Mr. Agha says that he would prefer to see mullahs or religious scholars taking the lead in getting the word out. But Laila says that not even a religious scholar could have stopped her from becoming a prostitute. A widow with five young children to feed, Laila says it was impossible to get an ordinary job, after a rocket fell in a Kabul marketplace and killed her husband.

Her relatives were in no position to take her in. And shopkeepers and office clerks would not hire an illiterate woman with no work experience. In a few months, Laila moved from begging to prostitution. Today, she earns about $20 per customer.

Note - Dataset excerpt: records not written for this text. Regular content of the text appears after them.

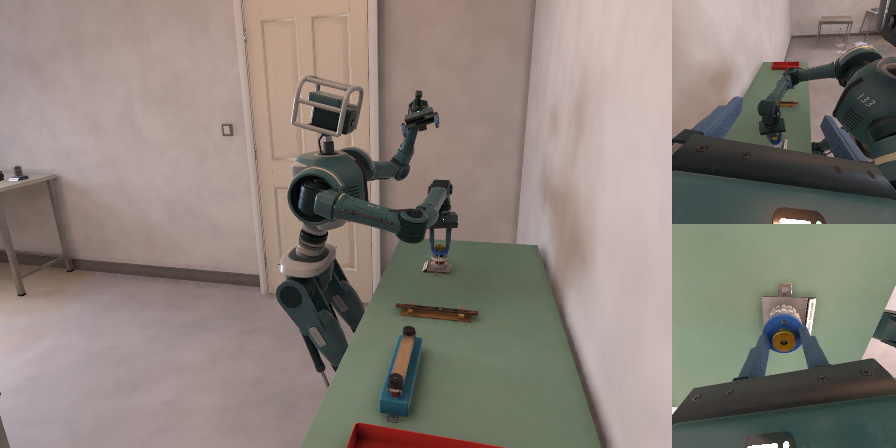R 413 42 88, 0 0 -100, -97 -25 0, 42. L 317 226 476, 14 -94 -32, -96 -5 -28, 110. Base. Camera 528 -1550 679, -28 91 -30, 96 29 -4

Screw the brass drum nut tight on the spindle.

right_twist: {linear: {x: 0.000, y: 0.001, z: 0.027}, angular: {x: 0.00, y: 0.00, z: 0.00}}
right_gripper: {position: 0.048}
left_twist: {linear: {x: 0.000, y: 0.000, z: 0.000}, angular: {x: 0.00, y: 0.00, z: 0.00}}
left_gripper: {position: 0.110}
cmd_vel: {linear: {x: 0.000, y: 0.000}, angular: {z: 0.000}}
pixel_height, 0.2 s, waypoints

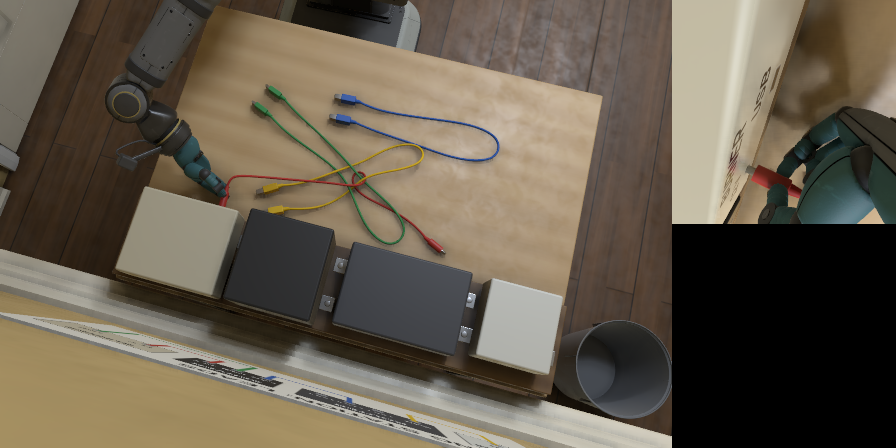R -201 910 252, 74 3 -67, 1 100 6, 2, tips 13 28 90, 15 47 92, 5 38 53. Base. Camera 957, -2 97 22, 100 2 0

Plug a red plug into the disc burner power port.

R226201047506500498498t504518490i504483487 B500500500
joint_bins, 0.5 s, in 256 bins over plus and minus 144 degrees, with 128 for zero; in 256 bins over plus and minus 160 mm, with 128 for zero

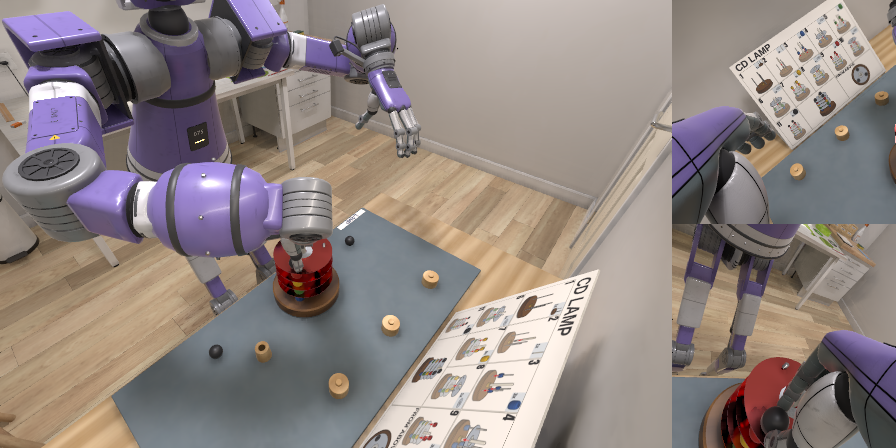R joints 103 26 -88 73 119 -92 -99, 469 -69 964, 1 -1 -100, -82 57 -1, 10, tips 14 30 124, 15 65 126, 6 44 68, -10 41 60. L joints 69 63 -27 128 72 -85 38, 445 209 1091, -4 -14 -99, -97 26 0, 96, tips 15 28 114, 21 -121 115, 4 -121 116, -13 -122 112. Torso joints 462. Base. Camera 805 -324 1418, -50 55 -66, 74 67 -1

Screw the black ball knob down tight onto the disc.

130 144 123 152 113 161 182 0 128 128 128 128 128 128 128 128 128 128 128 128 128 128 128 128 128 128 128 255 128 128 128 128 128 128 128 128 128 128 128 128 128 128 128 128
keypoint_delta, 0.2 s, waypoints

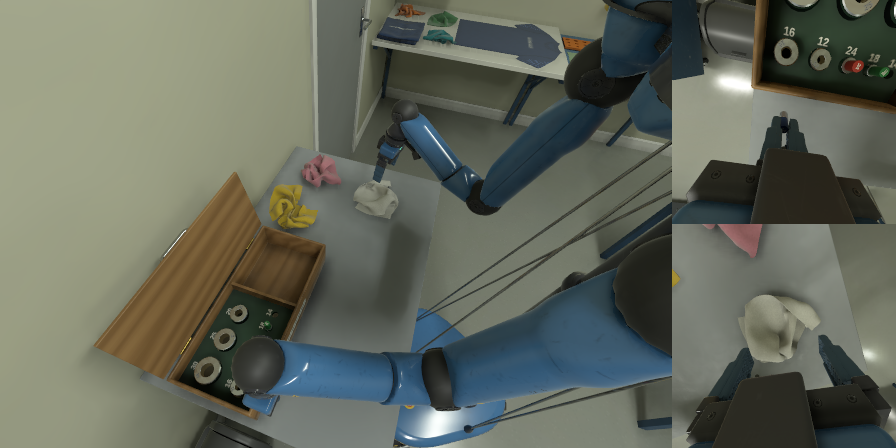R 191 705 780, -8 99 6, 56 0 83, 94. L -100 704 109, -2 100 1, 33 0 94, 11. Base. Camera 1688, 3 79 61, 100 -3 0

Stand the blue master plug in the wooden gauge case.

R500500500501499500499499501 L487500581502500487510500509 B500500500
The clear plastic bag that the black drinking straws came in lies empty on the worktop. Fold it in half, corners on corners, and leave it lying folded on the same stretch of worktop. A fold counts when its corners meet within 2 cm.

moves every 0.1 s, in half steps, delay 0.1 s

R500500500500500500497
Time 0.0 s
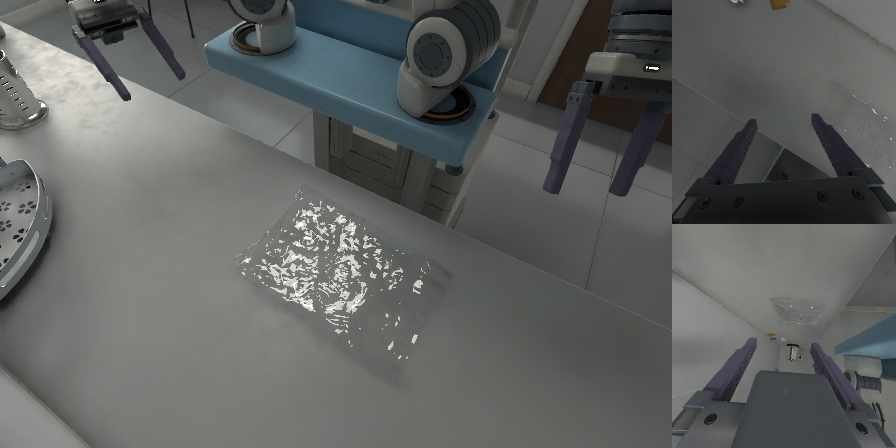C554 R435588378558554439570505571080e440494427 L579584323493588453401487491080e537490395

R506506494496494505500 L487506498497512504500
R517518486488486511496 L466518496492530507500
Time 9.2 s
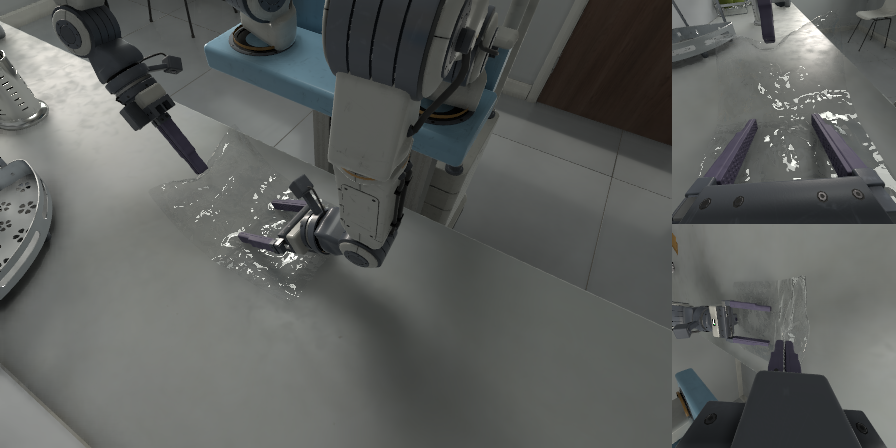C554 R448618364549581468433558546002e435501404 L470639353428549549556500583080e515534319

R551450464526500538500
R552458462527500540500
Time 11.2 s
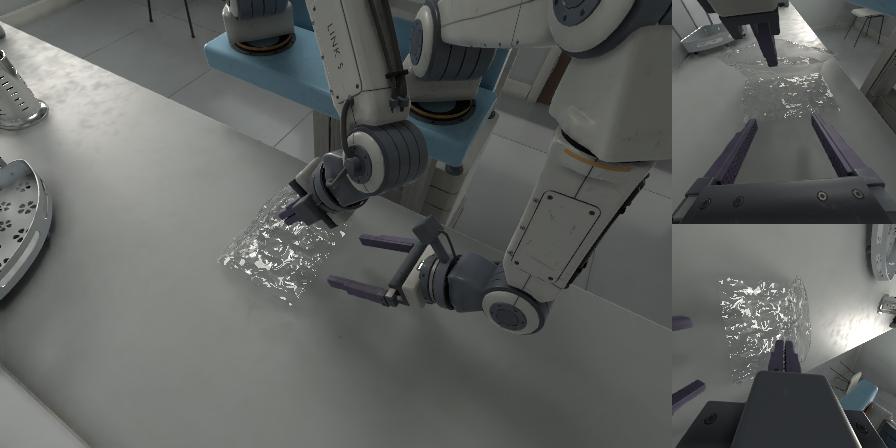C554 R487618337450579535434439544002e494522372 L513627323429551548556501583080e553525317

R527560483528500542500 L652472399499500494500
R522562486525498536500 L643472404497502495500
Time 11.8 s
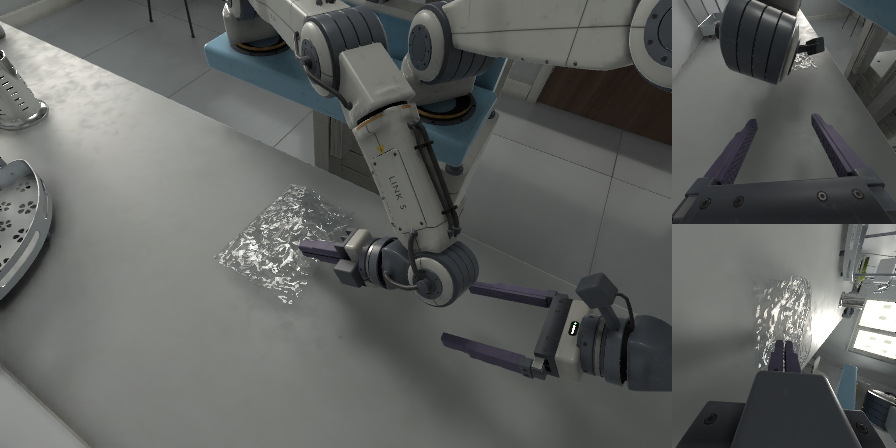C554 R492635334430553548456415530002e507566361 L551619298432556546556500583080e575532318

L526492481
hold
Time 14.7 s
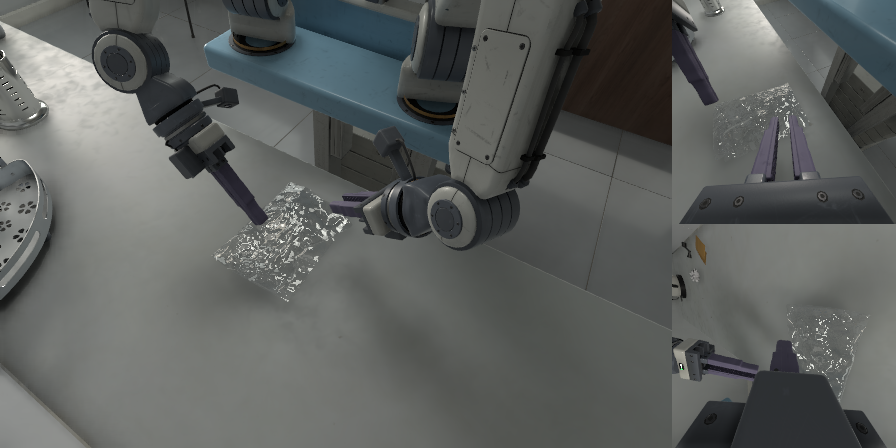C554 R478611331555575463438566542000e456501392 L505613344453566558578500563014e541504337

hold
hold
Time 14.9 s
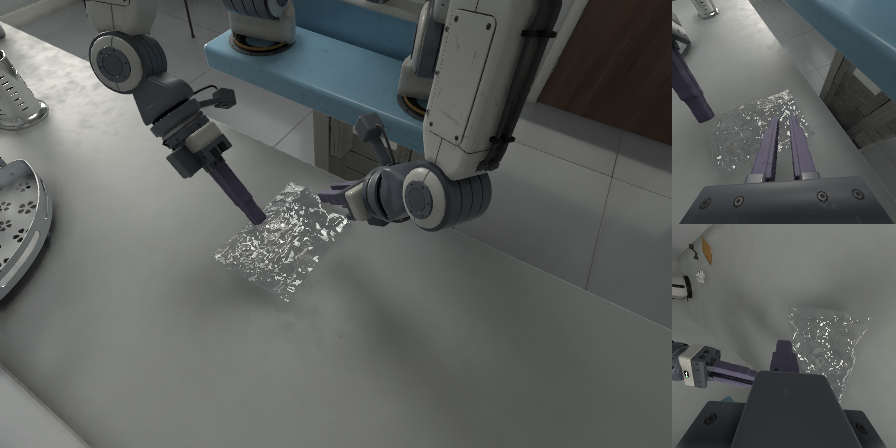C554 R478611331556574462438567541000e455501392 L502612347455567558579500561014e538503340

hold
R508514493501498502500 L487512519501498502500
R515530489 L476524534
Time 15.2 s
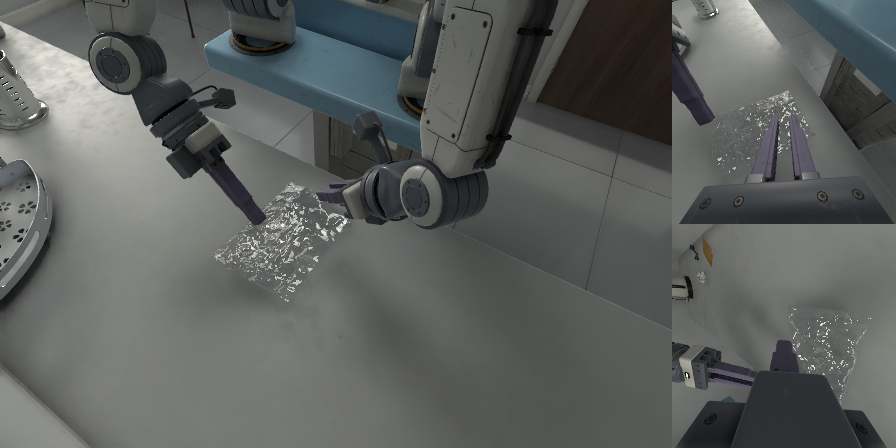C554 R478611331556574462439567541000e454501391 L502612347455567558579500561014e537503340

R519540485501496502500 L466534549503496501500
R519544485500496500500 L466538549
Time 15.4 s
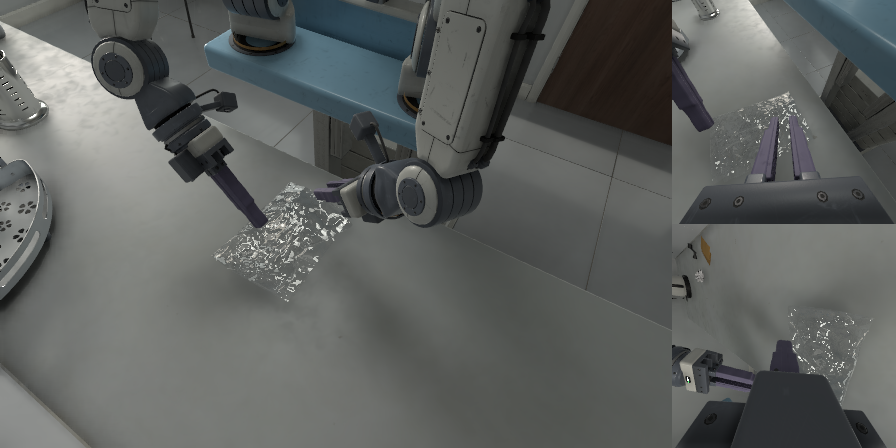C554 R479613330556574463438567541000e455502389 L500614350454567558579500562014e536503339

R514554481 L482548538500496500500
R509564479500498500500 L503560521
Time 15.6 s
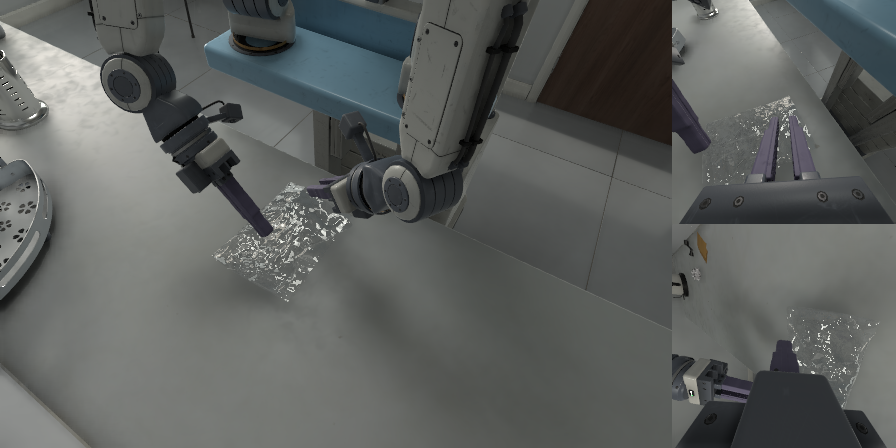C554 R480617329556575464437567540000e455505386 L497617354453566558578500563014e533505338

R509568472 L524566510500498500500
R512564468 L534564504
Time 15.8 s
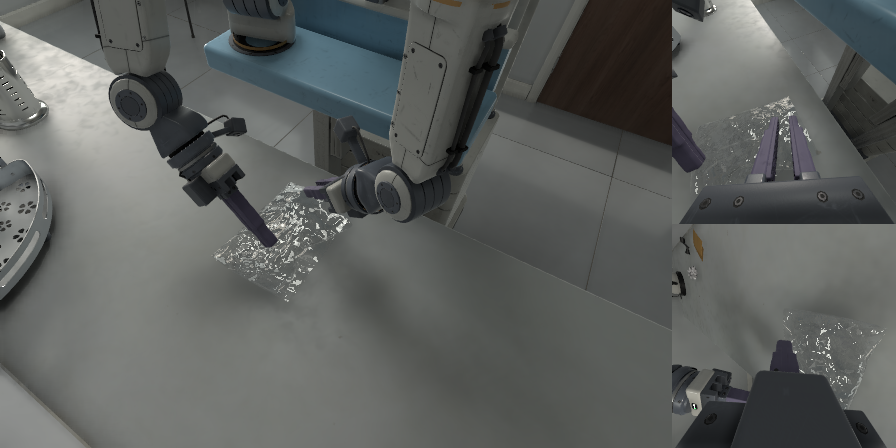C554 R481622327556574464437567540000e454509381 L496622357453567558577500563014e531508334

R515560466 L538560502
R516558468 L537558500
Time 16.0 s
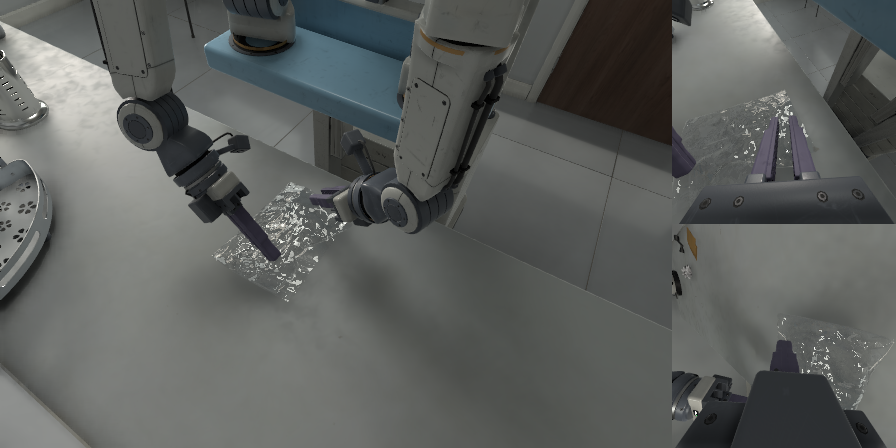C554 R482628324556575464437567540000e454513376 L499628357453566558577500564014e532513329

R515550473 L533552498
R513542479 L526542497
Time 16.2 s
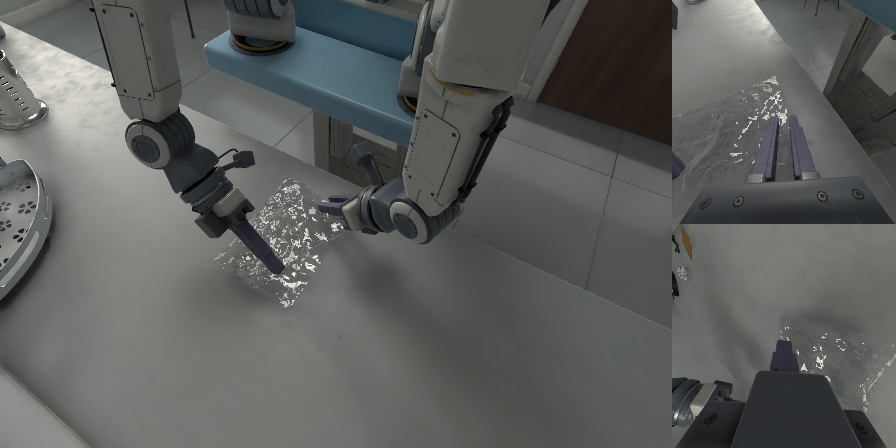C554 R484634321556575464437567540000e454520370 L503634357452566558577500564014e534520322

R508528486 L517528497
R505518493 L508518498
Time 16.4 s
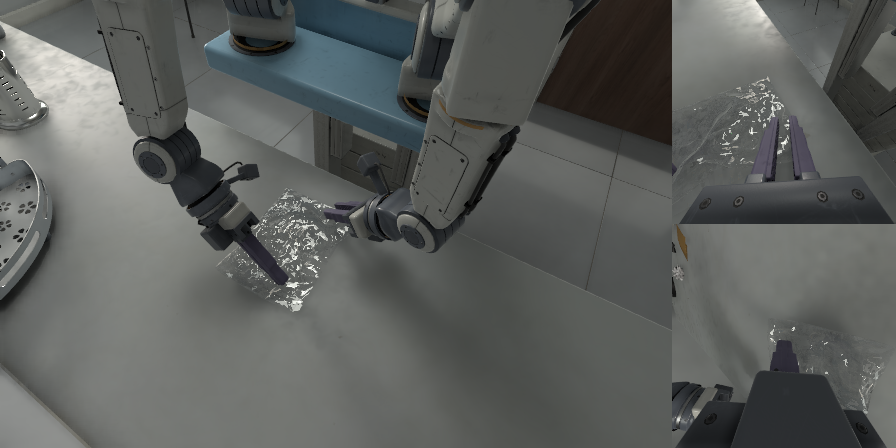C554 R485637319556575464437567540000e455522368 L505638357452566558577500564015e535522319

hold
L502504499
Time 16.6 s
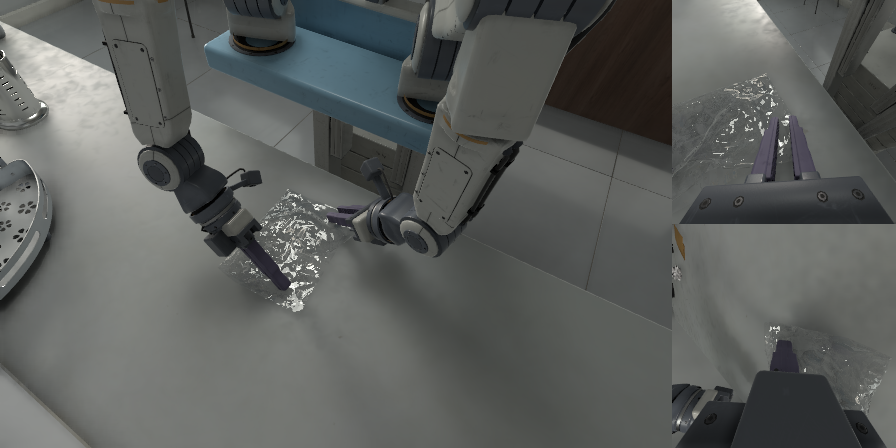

"If anyone gave me a job cleaning windows, cleaning tables, cleaning floors, and if I could have enough money to feed my family, I wouldn't do this work," she says.

Like Laila, Mohammad Farid became a prostitute after his family's sole breadwinner - his father - died in the war. Also like Laila, he rarely practices safe sex, and has never heard of HIV or AIDS.

"If I can find another job, I will leave this work," says the 17-year-old, who says he earns just $3 per customer, which he brings home to his widowed mother and two sisters.

Now that he knows about AIDS, Mohammad says he will think about insisting that his customers use condoms. But at his age, a time when most Afghans start thinking of marriage, Mohammad worries that his chances of switching jobs are slim.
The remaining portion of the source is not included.